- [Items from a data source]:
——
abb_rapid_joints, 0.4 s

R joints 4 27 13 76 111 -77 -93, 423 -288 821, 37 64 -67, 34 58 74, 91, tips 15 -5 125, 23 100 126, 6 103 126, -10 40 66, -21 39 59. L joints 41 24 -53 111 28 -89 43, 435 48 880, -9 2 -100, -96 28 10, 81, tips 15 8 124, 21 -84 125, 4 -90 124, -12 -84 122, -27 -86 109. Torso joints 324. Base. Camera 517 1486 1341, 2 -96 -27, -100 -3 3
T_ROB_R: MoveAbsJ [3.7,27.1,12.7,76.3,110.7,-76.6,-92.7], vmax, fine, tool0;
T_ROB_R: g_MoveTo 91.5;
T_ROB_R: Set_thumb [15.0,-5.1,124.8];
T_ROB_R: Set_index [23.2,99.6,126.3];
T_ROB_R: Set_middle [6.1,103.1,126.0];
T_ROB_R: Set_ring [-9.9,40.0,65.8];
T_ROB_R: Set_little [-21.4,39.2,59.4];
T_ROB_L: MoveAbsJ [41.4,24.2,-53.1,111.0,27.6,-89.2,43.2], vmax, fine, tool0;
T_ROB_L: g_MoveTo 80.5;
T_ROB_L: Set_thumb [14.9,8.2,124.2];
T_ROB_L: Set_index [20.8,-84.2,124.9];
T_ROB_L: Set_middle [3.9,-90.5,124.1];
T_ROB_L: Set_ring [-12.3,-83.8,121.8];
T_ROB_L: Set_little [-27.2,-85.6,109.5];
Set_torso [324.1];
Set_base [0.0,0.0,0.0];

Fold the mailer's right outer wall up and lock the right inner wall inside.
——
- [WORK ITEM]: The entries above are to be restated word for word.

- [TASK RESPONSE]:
abb_rapid_joints, 0.4 s

R joints 4 27 13 76 111 -77 -93, 423 -288 821, 37 64 -67, 34 58 74, 91, tips 15 -5 125, 23 100 126, 6 103 126, -10 40 66, -21 39 59. L joints 41 24 -53 111 28 -89 43, 435 48 880, -9 2 -100, -96 28 10, 81, tips 15 8 124, 21 -84 125, 4 -90 124, -12 -84 122, -27 -86 109. Torso joints 324. Base. Camera 517 1486 1341, 2 -96 -27, -100 -3 3
T_ROB_R: MoveAbsJ [3.7,27.1,12.7,76.3,110.7,-76.6,-92.7], vmax, fine, tool0;
T_ROB_R: g_MoveTo 91.5;
T_ROB_R: Set_thumb [15.0,-5.1,124.8];
T_ROB_R: Set_index [23.2,99.6,126.3];
T_ROB_R: Set_middle [6.1,103.1,126.0];
T_ROB_R: Set_ring [-9.9,40.0,65.8];
T_ROB_R: Set_little [-21.4,39.2,59.4];
T_ROB_L: MoveAbsJ [41.4,24.2,-53.1,111.0,27.6,-89.2,43.2], vmax, fine, tool0;
T_ROB_L: g_MoveTo 80.5;
T_ROB_L: Set_thumb [14.9,8.2,124.2];
T_ROB_L: Set_index [20.8,-84.2,124.9];
T_ROB_L: Set_middle [3.9,-90.5,124.1];
T_ROB_L: Set_ring [-12.3,-83.8,121.8];
T_ROB_L: Set_little [-27.2,-85.6,109.5];
Set_torso [324.1];
Set_base [0.0,0.0,0.0];

Fold the mailer's right outer wall up and lock the right inner wall inside.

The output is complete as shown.